Jay Foad via llvm-branch-commits Wed, 28 May 2025 02:12:04 -0700

================
@@ -25,52 +25,151 @@ using namespace llvm;
 
 namespace {
 
-struct FoldCandidate {
-  MachineInstr *UseMI;
+/// Track a value we may want to fold into downstream users, applying
+/// subregister extracts along the way.
+struct FoldableDef {
   union {
-    MachineOperand *OpToFold;
+    MachineOperand *OpToFold = nullptr;
     uint64_t ImmToFold;
     int FrameIndexToFold;
   };
-  int ShrinkOpcode;
-  unsigned UseOpNo;
+
+  /// Register class of the originally defined value.
+  const TargetRegisterClass *DefRC = nullptr;
+
+  /// Track the original defining instruction for the value.

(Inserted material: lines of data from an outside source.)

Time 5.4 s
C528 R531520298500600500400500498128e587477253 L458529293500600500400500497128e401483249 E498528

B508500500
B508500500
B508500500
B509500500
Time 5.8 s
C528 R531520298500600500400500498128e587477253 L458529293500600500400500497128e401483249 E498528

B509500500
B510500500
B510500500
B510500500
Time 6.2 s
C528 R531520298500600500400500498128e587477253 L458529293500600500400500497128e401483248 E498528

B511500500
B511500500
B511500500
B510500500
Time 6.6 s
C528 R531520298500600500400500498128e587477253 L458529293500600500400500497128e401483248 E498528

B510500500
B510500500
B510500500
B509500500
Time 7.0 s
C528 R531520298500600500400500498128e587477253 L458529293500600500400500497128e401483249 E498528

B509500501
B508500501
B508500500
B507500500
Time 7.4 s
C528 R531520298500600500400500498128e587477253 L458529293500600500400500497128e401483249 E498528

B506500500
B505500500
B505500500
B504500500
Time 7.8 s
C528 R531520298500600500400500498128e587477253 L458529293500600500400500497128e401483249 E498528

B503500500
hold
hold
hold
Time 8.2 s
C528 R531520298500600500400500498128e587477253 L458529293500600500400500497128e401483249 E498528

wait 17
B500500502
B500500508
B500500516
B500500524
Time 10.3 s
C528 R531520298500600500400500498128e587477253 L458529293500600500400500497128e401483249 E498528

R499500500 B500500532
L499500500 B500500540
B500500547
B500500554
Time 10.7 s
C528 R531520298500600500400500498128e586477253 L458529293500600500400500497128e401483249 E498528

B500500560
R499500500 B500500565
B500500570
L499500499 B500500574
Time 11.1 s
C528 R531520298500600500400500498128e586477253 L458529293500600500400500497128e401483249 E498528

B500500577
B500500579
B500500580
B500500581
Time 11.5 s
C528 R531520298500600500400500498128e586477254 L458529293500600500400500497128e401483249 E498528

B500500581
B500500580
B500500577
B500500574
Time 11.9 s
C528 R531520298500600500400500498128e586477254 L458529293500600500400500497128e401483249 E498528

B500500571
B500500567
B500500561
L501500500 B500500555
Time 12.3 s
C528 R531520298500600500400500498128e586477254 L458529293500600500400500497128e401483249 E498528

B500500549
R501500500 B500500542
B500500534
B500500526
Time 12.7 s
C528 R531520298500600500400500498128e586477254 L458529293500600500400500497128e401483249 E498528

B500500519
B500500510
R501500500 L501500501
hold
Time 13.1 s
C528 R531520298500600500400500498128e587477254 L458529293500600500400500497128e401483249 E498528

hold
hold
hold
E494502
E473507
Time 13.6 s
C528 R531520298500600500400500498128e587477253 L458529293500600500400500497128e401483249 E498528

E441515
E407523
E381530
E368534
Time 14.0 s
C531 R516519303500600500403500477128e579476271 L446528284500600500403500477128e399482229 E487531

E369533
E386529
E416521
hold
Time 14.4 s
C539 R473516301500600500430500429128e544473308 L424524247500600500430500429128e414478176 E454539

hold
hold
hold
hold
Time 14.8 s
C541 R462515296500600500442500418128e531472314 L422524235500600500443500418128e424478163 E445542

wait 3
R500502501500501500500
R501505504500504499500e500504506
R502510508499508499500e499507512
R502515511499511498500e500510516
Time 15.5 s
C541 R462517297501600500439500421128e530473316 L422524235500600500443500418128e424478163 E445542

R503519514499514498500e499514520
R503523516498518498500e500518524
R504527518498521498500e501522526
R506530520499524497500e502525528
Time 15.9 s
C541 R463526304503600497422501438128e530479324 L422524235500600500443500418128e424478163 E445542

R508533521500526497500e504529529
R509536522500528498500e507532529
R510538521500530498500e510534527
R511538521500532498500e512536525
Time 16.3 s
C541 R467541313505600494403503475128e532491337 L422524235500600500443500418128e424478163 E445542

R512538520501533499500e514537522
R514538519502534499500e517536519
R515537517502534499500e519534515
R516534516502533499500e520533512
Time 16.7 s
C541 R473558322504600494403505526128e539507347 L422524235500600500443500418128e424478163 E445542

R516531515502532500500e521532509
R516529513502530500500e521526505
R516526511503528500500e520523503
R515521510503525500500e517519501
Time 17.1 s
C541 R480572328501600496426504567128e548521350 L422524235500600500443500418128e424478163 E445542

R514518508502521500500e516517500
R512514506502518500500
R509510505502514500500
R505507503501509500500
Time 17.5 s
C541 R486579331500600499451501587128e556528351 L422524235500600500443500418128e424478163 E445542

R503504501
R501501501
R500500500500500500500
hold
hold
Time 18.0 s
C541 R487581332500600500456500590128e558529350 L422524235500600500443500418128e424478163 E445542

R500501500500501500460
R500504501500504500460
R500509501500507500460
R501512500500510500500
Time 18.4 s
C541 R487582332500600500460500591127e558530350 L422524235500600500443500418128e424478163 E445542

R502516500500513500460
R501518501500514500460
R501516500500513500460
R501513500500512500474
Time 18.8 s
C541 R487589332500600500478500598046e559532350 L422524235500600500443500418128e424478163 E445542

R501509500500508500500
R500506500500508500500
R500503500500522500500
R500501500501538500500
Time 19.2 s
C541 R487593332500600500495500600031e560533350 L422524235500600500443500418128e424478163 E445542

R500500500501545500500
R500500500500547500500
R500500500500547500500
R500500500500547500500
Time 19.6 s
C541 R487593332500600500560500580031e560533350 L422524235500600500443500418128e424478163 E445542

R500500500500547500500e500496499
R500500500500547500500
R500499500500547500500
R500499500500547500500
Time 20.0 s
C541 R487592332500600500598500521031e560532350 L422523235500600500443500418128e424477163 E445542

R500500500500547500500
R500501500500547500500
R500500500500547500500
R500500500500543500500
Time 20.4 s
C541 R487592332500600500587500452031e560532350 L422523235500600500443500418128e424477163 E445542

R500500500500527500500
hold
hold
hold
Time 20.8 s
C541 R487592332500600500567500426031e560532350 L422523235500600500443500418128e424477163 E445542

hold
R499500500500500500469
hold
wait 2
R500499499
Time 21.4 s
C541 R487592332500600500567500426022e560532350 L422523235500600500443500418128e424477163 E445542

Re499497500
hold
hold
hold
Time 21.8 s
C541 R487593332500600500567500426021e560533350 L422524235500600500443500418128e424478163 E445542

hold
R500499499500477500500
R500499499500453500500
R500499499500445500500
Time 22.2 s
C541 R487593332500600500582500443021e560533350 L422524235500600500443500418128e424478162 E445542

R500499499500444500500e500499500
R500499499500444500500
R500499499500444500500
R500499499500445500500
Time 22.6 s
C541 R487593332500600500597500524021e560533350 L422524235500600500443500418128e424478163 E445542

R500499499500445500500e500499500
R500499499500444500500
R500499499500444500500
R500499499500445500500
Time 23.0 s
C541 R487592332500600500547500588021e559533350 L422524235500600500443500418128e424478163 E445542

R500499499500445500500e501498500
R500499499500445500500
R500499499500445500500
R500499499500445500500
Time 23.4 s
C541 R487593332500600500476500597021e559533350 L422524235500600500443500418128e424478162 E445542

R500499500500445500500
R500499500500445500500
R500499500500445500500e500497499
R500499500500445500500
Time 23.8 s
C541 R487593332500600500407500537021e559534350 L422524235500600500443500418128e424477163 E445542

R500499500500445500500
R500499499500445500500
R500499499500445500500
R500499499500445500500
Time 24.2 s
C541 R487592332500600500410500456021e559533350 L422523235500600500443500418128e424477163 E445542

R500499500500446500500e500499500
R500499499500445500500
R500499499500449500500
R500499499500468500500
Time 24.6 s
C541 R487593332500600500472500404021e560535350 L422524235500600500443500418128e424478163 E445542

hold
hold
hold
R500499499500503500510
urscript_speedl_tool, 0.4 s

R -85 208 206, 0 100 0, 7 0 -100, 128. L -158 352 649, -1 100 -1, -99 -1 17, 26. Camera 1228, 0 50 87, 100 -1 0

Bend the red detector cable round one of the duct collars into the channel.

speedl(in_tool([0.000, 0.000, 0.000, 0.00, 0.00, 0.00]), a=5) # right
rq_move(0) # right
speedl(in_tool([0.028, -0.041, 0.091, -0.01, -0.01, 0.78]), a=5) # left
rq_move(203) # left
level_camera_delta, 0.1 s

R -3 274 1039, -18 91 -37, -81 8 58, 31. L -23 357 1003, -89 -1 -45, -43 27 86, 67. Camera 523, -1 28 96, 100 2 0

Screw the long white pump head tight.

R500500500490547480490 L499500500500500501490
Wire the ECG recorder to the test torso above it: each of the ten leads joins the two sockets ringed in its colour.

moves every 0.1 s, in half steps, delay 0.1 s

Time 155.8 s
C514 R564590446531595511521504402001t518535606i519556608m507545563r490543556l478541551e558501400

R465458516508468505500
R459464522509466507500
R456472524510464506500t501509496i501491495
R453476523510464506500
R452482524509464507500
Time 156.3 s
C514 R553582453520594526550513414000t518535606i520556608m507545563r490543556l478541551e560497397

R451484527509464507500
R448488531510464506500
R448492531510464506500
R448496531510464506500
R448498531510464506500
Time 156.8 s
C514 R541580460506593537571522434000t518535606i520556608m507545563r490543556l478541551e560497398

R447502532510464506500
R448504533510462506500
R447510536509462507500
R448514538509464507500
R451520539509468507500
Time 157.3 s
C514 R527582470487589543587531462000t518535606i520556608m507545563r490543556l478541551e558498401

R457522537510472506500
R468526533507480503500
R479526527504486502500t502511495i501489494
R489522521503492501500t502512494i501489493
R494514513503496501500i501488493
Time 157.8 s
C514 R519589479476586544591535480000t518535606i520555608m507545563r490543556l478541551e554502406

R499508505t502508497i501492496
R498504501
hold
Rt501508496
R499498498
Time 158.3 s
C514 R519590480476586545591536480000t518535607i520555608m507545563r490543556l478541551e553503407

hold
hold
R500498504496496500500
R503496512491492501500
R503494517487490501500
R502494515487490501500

+  const MachineInstr *DefMI = nullptr;
+
+  /// Subregister to apply to the value at the use point.
+  unsigned DefSubReg = AMDGPU::NoSubRegister;
+
+  /// Kind of value stored in the union.
   MachineOperand::MachineOperandType Kind;
-  bool Commuted;
 
-  FoldCandidate(MachineInstr *MI, unsigned OpNo, MachineOperand *FoldOp,
-                bool Commuted_ = false,
-                int ShrinkOp = -1) :
-    UseMI(MI), OpToFold(nullptr), ShrinkOpcode(ShrinkOp), UseOpNo(OpNo),
-    Kind(FoldOp->getType()),
-    Commuted(Commuted_) {
-    if (FoldOp->isImm()) {
-      ImmToFold = FoldOp->getImm();
-    } else if (FoldOp->isFI()) {
-      FrameIndexToFold = FoldOp->getIndex();
+  FoldableDef() = delete;
+  FoldableDef(MachineOperand &FoldOp, const TargetRegisterClass *DefRC,
+              unsigned DefSubReg = AMDGPU::NoSubRegister)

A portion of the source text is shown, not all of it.